La despolitización proclama la autonomía del mundo social e histórico. No quiere


complicarse con la miseria de la civilización: se niega a aceptar que sus propias teorías

llevan las marcas mudas de la barbarie. Muchos autores advirtieron la complicidad del
psicoanálisis con el capitalismo. Murmuraciones en los consultorios complacientes con
un orden injusto y brutal.

El profesionalismo consume cultura, pero es anti-intelectual o colecciona


conocimientos, que exhibe para consagrar el poder de su especialidad, pero rechaza la
interrogación angustiosa de lo que no sabe.

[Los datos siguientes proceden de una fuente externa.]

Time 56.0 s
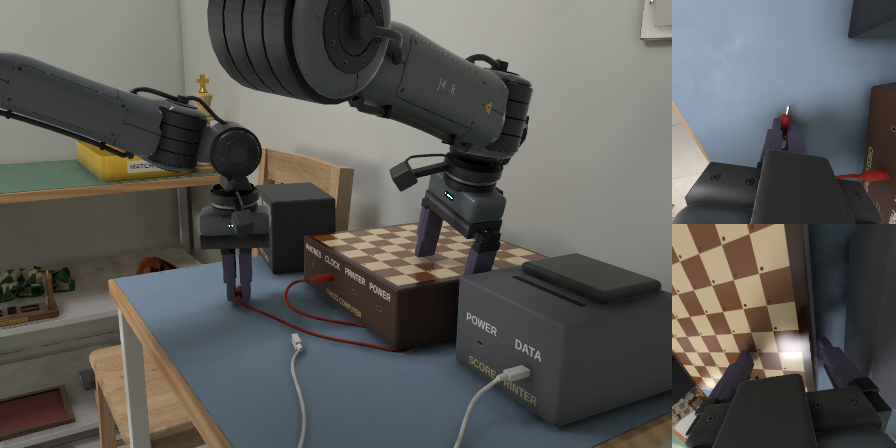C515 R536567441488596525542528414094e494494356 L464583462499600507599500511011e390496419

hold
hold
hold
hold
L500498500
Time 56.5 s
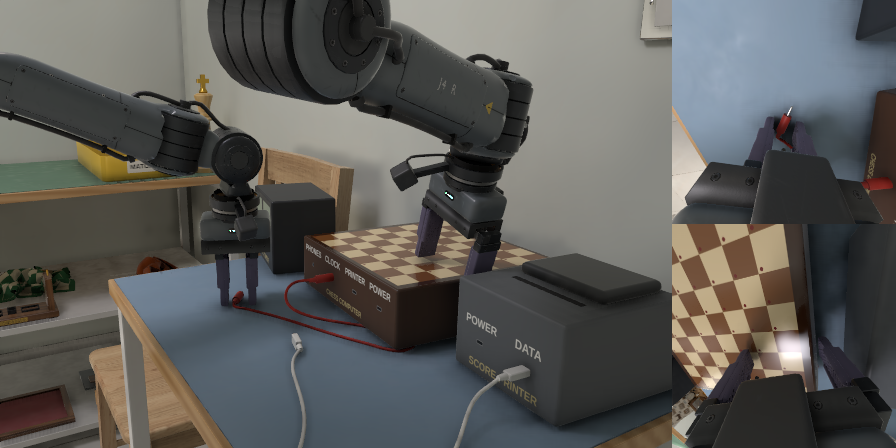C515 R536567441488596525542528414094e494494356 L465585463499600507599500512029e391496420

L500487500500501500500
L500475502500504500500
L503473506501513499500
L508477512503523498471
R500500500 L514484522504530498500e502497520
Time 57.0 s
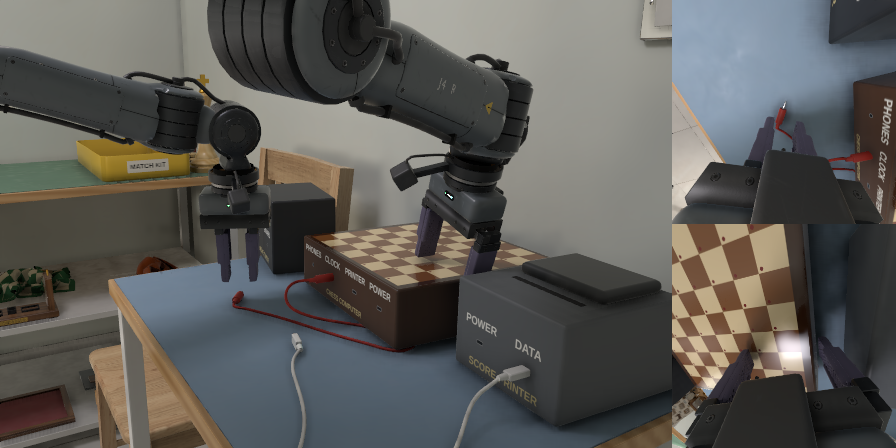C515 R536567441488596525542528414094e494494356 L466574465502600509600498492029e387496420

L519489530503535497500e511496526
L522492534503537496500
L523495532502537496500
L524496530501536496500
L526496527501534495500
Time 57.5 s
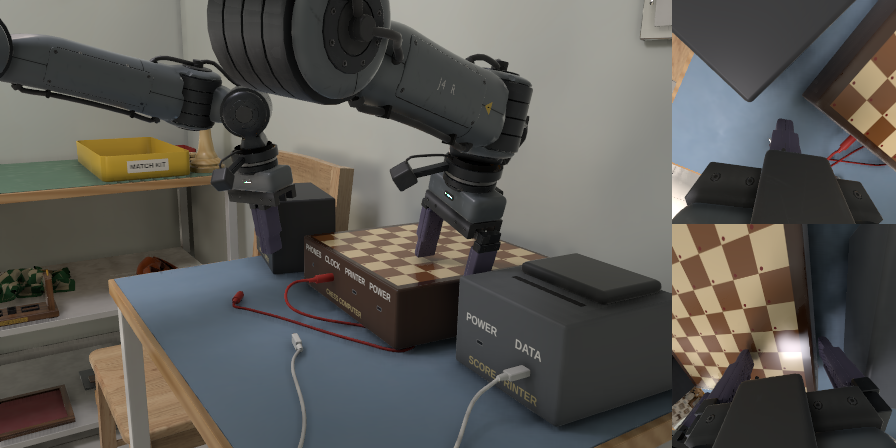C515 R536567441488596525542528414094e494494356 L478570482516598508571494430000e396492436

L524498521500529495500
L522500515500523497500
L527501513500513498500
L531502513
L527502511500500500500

El psicoanálisis en la Argentina, en los años sesenta y setenta, conoció la potencia


inconformista de la crítica y entendió sus prácticas entramadas con la política. Muchos
psicoanalistas compartían, con las izquierdas de entonces, el deseo de transformar el
mundo. En los tiempos actuales, sin lo que Casullo llamaba el horizonte de una
revolución venidera, un riesgo del profesionalismo es la difusión de prácticas clínicas
desentendidas de la experiencia de la angustia.

Inquieta el psicoanálisis, todavía, como territorio de las existencias angustiadas, como


invención de espacios en los que puede ser insinuado lo inescuchable, como habla de la
afección sublevada, como obrar, en el que la angustia sigue hablando, después de que ya
hemos dicho todo lo que teníamos que decir.